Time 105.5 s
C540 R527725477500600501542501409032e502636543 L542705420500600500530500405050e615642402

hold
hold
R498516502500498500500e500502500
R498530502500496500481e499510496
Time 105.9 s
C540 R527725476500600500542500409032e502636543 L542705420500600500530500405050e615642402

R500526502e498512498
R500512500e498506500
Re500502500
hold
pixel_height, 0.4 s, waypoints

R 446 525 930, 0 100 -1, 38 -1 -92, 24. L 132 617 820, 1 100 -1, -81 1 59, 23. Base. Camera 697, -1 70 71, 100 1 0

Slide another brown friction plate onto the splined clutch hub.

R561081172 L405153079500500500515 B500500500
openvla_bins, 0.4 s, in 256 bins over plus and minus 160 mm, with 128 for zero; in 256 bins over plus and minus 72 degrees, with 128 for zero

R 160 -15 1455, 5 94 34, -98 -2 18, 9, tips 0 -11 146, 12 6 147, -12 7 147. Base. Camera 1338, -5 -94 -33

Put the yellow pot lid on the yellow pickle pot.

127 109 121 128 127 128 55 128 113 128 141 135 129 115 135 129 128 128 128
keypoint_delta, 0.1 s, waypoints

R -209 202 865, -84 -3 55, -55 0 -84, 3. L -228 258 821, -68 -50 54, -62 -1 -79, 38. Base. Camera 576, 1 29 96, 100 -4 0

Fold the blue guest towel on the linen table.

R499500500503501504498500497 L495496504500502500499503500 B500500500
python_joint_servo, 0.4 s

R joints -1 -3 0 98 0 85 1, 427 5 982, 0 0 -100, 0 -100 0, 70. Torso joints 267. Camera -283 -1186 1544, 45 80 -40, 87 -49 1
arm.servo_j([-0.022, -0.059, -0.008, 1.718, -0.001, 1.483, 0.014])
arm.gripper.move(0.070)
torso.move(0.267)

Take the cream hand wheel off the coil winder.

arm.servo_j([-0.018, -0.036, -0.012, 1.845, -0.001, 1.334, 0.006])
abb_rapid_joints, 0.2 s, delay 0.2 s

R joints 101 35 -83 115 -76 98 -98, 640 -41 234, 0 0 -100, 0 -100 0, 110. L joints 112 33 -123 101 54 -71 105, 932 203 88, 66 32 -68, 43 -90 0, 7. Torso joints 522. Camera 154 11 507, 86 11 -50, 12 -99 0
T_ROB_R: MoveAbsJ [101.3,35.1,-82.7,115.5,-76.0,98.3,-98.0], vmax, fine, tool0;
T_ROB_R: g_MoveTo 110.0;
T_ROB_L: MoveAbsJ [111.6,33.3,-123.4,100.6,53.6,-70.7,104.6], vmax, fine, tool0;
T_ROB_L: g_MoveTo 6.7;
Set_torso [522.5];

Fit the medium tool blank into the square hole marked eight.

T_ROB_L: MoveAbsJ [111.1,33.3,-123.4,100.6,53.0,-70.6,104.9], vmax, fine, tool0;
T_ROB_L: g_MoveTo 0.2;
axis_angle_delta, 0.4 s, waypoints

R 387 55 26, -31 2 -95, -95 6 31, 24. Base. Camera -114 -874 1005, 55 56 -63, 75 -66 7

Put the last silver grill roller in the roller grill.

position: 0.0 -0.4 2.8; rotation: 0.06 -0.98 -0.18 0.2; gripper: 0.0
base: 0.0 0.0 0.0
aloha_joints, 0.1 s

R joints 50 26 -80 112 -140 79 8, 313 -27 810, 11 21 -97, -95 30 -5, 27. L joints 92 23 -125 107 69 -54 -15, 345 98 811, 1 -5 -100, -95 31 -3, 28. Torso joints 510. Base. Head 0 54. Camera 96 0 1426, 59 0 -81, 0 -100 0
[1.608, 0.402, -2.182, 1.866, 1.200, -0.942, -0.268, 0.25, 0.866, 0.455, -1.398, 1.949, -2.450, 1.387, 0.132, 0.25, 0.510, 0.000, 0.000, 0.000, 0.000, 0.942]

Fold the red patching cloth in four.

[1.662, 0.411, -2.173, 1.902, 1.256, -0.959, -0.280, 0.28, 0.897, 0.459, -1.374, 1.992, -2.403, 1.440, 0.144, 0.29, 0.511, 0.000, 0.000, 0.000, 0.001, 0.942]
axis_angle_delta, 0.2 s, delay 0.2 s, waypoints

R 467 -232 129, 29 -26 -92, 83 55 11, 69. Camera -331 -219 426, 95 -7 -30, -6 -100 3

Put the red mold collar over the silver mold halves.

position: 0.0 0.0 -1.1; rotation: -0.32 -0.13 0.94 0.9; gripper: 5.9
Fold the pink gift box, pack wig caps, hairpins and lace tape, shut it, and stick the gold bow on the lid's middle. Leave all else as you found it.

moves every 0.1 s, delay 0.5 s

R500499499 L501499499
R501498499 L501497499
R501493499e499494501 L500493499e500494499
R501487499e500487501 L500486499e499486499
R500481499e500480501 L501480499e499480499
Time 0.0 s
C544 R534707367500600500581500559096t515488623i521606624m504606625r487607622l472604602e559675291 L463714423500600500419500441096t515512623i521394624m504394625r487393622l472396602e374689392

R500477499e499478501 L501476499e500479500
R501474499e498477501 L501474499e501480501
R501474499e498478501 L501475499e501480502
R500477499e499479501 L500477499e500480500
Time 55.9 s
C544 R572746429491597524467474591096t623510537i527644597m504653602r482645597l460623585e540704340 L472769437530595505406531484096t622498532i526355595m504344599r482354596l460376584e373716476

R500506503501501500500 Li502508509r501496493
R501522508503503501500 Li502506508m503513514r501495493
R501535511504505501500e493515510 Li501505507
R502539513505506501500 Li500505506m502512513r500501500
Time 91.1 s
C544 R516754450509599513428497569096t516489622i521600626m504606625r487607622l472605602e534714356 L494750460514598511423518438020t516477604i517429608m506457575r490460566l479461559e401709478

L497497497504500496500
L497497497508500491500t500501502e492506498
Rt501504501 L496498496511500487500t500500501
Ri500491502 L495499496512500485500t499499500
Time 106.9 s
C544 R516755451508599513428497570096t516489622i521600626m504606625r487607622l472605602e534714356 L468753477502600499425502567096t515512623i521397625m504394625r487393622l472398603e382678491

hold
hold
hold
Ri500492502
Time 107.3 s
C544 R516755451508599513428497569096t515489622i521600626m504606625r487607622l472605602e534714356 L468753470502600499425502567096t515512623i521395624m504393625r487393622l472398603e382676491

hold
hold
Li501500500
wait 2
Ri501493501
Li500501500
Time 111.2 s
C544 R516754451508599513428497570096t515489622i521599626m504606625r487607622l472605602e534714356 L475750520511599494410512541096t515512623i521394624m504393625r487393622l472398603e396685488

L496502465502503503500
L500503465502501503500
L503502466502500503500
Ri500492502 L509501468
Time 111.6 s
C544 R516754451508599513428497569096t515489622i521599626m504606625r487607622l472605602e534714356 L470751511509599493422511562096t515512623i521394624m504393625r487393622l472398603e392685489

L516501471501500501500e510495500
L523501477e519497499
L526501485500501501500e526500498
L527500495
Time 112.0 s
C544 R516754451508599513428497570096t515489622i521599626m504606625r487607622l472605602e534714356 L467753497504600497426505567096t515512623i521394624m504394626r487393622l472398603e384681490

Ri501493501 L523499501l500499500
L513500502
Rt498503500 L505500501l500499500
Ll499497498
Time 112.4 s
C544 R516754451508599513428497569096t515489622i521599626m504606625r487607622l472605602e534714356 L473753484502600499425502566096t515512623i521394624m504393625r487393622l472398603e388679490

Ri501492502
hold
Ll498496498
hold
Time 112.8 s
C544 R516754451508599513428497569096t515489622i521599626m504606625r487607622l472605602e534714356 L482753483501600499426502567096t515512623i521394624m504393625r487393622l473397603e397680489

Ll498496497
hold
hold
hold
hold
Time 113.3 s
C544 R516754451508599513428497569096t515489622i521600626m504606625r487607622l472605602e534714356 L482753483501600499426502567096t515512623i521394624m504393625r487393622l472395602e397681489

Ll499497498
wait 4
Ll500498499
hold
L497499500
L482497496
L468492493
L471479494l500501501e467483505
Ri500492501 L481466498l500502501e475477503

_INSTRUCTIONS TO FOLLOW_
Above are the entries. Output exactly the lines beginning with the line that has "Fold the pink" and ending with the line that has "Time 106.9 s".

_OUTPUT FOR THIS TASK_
Fold the pink gift box, pack wig caps, hairpins and lace tape, shut it, and stick the gold bow on the lid's middle. Leave all else as you found it.

moves every 0.1 s, delay 0.5 s

R500499499 L501499499
R501498499 L501497499
R501493499e499494501 L500493499e500494499
R501487499e500487501 L500486499e499486499
R500481499e500480501 L501480499e499480499
Time 0.0 s
C544 R534707367500600500581500559096t515488623i521606624m504606625r487607622l472604602e559675291 L463714423500600500419500441096t515512623i521394624m504394625r487393622l472396602e374689392

R500477499e499478501 L501476499e500479500
R501474499e498477501 L501474499e501480501
R501474499e498478501 L501475499e501480502
R500477499e499479501 L500477499e500480500
Time 55.9 s
C544 R572746429491597524467474591096t623510537i527644597m504653602r482645597l460623585e540704340 L472769437530595505406531484096t622498532i526355595m504344599r482354596l460376584e373716476

R500506503501501500500 Li502508509r501496493
R501522508503503501500 Li502506508m503513514r501495493
R501535511504505501500e493515510 Li501505507
R502539513505506501500 Li500505506m502512513r500501500
Time 91.1 s
C544 R516754450509599513428497569096t516489622i521600626m504606625r487607622l472605602e534714356 L494750460514598511423518438020t516477604i517429608m506457575r490460566l479461559e401709478

L497497497504500496500
L497497497508500491500t500501502e492506498
Rt501504501 L496498496511500487500t500500501
Ri500491502 L495499496512500485500t499499500
Time 106.9 s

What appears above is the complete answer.